General Allen, who was expected to fly through a pro-forma confirmation hearing on his appointment as the head of US forces in Europe on Thursday, is now caught up in the middle of it all, though it's hard to say precisely how with any certainty, with contradictory reports flooding from unnamed "officials" and "sources" to various DC-focused reporters. 

Last night, an unidentified "senior defense official" told reporters that Jill Kelley, a married Tampa Bay socialite who complained to an FBI acquaintance that she was receiving anonymous and threatening emails over her relationship with Gen. Petraeus, was linked in some way to Allen. Ms. Kelley's complaint led to the FBI probe that forced the public revelation of Petraeus' affair with Broadwell.

What's the link to Allen? Well, The Washington Post originally reported that, according to the Pentagon official, "the FBI was looking at 20,000-30,000 pages of email between Allen and Kelley that contained "potentially inappropriate" content."

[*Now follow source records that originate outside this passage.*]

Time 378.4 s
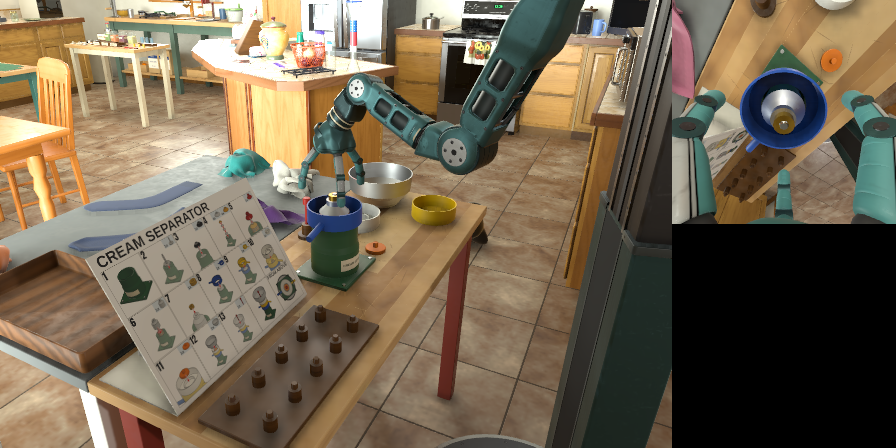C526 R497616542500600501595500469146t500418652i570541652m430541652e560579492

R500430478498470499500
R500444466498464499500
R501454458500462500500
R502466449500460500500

That claim has been partially walked back by the same reporter in a followup in the Post this morning, The Post now reports the original allegation as: "According to a senior U.S. defense official, the FBI has uncovered between 20,000 and 30,000 pages of documents — most of them e-mails — that contain “potentially inappropriate” communication between Allen and Jill Kelley."

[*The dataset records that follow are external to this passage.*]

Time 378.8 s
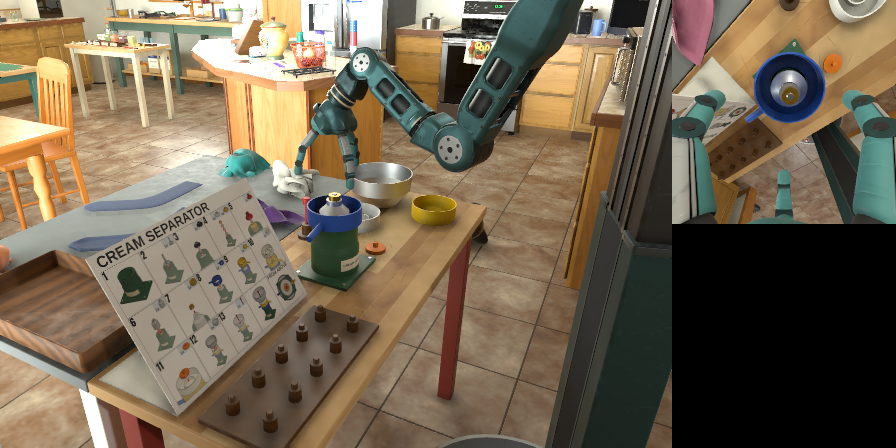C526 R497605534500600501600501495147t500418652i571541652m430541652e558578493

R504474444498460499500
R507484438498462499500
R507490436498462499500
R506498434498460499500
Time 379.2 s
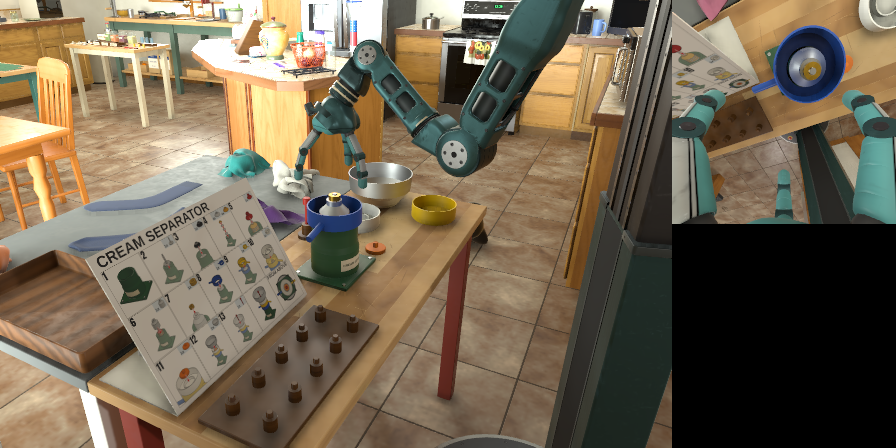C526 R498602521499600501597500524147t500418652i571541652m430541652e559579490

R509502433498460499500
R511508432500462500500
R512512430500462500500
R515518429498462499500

The distinction might seem subtle, but it isn't. The first suggests 20,000 or more emails between the two, a staggering volume that's suggestive more of forwarding on floods of email from his inbox rather than personal communication. The second refers to 20,000 or more "documents" that might contain "inappropriate" email between Kelley and Allen. That is, any contact between the two, inappropriate or not, is a subset of a large number, not its entirety.

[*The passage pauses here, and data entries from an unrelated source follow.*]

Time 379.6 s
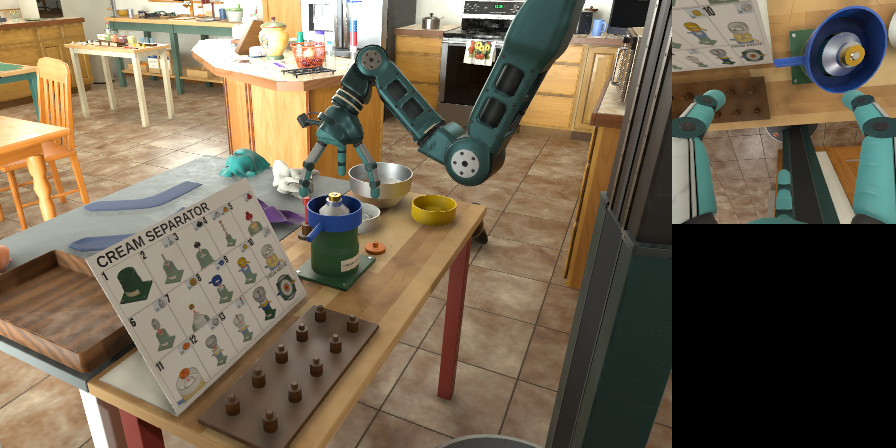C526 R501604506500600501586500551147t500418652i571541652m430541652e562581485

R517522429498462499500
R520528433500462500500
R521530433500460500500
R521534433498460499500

The Post also quotes another unnamed "senior" official who appears to take Allen's side in this confusing tale. According to the second anonymous source, Allen and Kelley exchanged “'a few hundred e-mails over a couple of years,'” beginning when Allen was the deputy commander at the Central Command, this senior official said. But “most of them were about routine stuff. 'He’s never been alone with her,' the senior official said. 'Did he have an affair? No.'"

What's going on here? Well, welcome to the "wilderness of mirrors," as legendary CIA counter-intelligence boss James Jesus Angleton once called the world of deception and counter-deception in intelligence. In this case, the wilderness is the happy hunting grounds of national security reporters and the anonymous sources who love them, with self-serving spin, efforts to undermine rivals, and leaks made by concerned whistle-blowers all echoing through the hills and valleys daily.

For those of us on the outside, great care should be taken in assessing each new "reveal." For the moment, Allen's appointment to Supreme Allied Commander Europe is on hold, and if it turns out his emails with Kelley were about more than charitable balls and base dances, he will never take up that post.

So what of it? The politics of this scandal will reverberate for months, and is particularly messy given that Petraeus was also originally due for questioning this week on the large CIA operation in Benghazi that was targeted by a militia on Sept. 11, leaving four US government employees dead. But has a blow been dealt to the US military or to its intelligence capabilities?

Probably not. For each general appointed to a high post, there are other candidates just as qualified who didn't get the job. As for the leadership of the CIA, Petraeus was far from indispensable there.

The Afghan war will continue to sputter along, and the debates over the role of the CIA in the government's drone assassination program abroad, which has been championed by President Obama, will continue. Much as they were with Petraeus and Allen in harness.